As reported in the Financial Times, in the early 1980s, the ISI even “started a special cell for the use of heroin for covert actions”– initiated, according to the article, “at the insistence of the Central Intelligence Agency.” This cell “promoted the cultivation of opium and the extraction of heroin in Pakistani territory as well as in the Afghan territory under mujahideen control for being smuggled into the Soviet controlled areas in order to make the Soviet troops heroin addicts. After the withdrawal of the Soviet troops, the ISI’s heroin cell started using its network of refineries and smugglers for smuggling heroin to the Western countries and using the money as a supplement to its legitimate economy. But for these heroin dollars, Pakistan’s legitimate economy must have collapsed many years ago. . . . Not only the legitimate State economy, but also many senior officers of the Army and the ISI benefited from the heroin dollars.”

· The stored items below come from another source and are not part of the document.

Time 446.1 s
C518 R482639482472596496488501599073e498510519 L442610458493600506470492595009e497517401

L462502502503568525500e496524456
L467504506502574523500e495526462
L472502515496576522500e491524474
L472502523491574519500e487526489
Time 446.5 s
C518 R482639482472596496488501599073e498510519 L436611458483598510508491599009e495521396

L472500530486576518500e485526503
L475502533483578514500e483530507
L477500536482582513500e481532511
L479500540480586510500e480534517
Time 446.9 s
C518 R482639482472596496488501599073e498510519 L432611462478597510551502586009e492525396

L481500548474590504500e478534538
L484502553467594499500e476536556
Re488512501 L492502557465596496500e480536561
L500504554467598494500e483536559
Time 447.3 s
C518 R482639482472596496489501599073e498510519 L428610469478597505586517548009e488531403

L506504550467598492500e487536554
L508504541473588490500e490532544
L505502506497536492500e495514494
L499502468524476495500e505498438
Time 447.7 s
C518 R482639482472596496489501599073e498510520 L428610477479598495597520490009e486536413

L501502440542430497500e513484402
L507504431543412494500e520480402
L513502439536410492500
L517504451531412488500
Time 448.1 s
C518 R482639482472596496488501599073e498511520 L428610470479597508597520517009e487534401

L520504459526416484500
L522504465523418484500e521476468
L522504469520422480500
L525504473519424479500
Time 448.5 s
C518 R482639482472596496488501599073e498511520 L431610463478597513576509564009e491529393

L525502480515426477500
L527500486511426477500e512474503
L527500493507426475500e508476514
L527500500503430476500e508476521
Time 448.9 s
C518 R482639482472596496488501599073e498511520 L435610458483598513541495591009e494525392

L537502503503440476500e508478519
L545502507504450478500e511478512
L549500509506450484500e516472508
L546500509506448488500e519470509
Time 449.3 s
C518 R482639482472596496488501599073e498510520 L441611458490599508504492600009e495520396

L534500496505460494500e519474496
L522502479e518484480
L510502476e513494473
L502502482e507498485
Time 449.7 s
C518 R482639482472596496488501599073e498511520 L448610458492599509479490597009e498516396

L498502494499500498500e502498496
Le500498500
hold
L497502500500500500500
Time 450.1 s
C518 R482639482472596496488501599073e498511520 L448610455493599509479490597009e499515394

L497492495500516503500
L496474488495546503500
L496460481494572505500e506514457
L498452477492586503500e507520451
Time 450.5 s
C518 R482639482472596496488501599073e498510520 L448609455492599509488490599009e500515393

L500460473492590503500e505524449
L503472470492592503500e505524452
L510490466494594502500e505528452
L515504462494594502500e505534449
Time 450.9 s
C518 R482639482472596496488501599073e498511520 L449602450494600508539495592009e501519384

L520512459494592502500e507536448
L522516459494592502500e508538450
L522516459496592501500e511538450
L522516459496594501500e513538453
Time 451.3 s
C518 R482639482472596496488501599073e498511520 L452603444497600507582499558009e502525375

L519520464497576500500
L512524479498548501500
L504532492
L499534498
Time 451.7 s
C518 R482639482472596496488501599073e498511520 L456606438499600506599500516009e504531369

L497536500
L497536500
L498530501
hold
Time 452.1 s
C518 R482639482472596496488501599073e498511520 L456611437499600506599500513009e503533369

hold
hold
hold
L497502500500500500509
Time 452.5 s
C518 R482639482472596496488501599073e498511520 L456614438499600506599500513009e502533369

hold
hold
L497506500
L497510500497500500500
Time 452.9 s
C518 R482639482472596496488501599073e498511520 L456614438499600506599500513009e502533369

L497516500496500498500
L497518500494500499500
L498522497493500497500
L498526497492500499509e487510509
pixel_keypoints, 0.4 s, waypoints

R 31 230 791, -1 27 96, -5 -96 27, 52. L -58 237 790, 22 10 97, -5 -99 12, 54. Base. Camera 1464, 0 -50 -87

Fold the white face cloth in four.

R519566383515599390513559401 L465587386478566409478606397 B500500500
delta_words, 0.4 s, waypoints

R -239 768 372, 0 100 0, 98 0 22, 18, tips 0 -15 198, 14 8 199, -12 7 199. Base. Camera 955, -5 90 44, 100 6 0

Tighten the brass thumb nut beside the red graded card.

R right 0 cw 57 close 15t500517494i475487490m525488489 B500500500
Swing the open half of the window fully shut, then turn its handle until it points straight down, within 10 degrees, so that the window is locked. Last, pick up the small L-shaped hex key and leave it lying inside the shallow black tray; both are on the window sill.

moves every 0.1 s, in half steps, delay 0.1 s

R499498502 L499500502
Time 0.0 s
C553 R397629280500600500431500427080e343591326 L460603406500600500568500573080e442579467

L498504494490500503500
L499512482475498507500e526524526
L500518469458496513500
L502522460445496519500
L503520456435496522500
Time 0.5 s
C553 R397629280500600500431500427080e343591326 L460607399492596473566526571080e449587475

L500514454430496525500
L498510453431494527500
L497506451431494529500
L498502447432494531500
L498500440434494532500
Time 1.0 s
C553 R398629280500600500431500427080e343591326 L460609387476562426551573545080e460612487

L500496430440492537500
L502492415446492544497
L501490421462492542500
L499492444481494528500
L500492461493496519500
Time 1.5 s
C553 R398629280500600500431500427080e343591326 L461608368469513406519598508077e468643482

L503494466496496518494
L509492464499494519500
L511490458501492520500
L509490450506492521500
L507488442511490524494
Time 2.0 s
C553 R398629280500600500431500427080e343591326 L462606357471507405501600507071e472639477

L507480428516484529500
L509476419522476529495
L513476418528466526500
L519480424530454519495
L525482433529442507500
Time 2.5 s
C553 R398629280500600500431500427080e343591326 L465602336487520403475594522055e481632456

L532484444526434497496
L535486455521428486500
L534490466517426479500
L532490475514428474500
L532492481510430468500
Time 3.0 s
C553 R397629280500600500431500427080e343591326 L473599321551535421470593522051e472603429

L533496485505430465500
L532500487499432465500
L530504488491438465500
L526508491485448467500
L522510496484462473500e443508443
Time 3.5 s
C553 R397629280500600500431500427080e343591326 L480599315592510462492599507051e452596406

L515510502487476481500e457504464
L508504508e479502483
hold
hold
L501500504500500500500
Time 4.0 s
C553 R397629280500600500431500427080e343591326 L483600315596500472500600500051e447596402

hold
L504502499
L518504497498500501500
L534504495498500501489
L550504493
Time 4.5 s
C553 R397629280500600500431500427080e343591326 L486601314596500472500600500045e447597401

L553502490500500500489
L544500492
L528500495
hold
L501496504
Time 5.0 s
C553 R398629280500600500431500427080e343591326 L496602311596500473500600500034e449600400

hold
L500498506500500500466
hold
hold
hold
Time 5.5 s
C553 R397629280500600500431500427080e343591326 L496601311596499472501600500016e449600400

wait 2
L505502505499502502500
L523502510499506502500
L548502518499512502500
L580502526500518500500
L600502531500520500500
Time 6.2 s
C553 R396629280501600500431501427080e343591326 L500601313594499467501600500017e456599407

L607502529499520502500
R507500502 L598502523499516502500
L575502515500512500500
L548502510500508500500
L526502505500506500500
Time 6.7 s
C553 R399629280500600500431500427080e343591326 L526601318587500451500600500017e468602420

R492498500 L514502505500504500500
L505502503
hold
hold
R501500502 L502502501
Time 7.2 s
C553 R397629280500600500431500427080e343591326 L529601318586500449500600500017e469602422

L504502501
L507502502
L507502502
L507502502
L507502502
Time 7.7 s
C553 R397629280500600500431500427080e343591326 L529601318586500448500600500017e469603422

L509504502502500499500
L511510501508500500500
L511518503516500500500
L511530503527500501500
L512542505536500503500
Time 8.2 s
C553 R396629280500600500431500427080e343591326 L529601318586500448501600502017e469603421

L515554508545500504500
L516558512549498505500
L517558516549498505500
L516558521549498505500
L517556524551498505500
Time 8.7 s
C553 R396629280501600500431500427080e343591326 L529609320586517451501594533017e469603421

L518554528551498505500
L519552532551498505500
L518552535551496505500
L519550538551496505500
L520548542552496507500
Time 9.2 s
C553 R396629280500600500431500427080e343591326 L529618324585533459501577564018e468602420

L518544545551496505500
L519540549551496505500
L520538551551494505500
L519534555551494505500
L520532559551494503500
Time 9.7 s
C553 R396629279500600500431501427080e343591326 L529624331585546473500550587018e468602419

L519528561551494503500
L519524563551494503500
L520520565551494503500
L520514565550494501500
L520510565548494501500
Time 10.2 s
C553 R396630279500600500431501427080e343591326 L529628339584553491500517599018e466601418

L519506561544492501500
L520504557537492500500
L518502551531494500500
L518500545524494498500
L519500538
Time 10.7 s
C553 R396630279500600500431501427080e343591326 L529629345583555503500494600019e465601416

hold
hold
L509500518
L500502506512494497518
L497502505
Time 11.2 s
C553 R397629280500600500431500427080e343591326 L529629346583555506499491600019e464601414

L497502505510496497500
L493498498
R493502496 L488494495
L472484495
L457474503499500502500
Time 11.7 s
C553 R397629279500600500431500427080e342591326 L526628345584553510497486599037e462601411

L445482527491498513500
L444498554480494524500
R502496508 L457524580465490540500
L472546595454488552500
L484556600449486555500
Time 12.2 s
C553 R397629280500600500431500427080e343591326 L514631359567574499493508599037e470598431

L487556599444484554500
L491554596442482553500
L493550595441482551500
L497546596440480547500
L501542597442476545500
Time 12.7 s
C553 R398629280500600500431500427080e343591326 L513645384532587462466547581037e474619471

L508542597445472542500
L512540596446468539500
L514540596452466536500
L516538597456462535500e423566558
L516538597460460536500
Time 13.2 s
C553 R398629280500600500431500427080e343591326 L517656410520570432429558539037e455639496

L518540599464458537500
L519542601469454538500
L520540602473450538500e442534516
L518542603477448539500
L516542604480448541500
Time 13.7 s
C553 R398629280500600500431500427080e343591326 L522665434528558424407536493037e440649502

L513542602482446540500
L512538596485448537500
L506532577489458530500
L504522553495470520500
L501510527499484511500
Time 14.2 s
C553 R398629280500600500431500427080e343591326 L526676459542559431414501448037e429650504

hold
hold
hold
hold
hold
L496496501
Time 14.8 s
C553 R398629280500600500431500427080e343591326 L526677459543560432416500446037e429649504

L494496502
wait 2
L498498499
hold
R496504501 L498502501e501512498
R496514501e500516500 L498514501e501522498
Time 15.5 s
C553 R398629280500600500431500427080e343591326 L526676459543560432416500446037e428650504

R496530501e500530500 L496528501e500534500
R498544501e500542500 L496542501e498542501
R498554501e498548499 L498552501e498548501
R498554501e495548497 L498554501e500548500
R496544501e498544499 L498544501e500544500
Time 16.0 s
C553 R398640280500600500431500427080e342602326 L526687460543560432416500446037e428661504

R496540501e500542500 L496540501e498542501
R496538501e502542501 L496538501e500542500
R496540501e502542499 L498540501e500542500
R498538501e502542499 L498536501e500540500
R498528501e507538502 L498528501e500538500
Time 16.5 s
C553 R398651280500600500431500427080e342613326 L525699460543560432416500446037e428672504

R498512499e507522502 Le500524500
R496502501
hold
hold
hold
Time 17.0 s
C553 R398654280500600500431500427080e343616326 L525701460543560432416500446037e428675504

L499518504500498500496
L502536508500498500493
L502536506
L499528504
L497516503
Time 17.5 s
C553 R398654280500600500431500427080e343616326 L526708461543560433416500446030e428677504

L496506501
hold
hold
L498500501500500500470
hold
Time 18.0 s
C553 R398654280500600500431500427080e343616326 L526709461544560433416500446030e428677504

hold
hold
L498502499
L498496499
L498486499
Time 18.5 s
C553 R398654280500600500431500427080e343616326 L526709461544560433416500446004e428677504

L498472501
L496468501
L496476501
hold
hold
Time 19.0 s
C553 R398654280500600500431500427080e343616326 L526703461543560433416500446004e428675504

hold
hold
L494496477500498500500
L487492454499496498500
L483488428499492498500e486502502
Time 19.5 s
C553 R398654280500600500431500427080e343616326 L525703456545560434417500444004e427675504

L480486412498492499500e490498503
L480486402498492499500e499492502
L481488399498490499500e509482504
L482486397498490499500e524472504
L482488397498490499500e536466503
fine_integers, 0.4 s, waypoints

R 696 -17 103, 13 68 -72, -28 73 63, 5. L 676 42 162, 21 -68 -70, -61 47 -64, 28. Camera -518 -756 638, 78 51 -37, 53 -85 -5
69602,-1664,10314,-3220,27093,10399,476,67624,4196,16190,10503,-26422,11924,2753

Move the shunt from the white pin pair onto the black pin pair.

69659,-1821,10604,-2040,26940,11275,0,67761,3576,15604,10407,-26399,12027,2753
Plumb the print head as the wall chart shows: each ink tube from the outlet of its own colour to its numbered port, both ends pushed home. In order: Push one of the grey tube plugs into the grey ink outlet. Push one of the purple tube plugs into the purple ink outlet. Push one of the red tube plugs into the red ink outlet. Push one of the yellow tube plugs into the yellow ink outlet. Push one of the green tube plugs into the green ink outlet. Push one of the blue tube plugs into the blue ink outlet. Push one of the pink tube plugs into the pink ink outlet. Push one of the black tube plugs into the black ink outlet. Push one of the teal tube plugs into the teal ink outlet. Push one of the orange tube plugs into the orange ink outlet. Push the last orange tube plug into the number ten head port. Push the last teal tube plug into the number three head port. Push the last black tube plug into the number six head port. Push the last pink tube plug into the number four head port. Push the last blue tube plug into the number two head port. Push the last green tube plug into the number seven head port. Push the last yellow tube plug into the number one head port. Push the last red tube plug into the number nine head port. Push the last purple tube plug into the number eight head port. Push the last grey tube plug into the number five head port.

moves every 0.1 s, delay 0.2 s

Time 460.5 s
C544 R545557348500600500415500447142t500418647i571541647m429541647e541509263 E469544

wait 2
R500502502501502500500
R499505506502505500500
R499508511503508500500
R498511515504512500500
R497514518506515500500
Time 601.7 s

Mikail Gorbachev made the decision to withdraw Soviet forces from Afghanistan, and pullout took place in early 1989. By that time, reports and complaints about the growing force of militant Islamic volunteers began to come back to the CIA. But with the advent of the Soviet wind-down and withdrawal, and the subsequent collapse of the Soviet Union and demise of the Cold War, the West lost all interest in Afghanistan. The United States never made any real attempt to deal with the realities it had helped create on the ground in Afghanistan. The war left behind a country where 1.5 million citizens—10 percent of the total population–had been killed, and 6 million had fled as refugees; where a third of the towns and villages had been destroyed outright or rendered unlivable, three-quarters of the paved roads were gone, and half of the agricultural production and livestock had been lost. It also left behind a heavily armed and heavily mined country in a state of virtual anarchy.

As the leaders of former mujaheddin factions fought one another for control, Afghan and Pakistani students were building a new political movement. This movement grew up around the thousands of madrassahs, or religious schools, that had taken root within Pakistan along the northwestern Afghan border. The founders of the new Taliban had no trouble finding recruits in the madrassahs, and in the crowded refugee camps on the Afghan-Pakistani border, and they soon became a force to reckon with within the warring factions in Afghanistan.

Among those keeping their eye on the growing Taliban movement was the ISI, long a major instrument of Pakistani foreign policy. The jihadists within the Pakistani government, and especially within the intelligence service, were unstinting in their support of the Taliban, and the ISI as a whole looked upon the Taliban with increasing favor. The ISI would be instrumental in bringing the Taliban to power, and would continue to provide them aid and advice in managing the country once they had assumed control. At times, Afghanistan almost seemed to be an administrative appendage of Pakistan.

At the same time, the cadre of militant Islamic guerrilla fighters who had converged from across the Islamic world were determined to maintain Afghanistan as a headquarters for future jihads. The time was ripe for the completion of what would prove a deadly troika joining the Pakistani secret service, the Taliban, and Al Qaeda.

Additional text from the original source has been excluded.